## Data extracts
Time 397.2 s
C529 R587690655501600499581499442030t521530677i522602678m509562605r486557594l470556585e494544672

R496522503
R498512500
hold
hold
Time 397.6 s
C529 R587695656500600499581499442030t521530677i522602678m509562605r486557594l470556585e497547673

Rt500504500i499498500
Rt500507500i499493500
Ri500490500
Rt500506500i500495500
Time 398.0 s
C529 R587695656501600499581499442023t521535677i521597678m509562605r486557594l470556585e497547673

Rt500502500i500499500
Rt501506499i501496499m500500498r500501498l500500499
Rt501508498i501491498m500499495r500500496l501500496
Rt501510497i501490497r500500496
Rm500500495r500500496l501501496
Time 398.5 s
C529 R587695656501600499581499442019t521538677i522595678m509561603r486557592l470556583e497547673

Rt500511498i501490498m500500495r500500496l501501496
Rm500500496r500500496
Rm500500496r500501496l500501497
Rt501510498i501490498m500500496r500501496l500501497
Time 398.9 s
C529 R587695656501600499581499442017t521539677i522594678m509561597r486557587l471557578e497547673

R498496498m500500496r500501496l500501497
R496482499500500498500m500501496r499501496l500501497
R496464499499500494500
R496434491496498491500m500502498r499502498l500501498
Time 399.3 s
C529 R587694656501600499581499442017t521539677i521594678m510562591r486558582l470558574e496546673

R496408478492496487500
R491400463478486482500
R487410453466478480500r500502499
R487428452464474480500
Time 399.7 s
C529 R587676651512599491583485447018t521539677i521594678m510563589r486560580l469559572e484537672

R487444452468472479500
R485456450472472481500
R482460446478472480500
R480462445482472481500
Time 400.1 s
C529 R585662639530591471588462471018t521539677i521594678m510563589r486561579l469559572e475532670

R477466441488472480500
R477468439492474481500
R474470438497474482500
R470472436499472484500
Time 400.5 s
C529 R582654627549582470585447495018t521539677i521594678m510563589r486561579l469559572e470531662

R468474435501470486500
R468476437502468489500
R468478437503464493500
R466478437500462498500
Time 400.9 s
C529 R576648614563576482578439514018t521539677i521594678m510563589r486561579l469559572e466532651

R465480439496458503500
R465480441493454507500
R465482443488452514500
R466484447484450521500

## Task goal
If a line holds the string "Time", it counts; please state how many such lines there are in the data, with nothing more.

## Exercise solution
10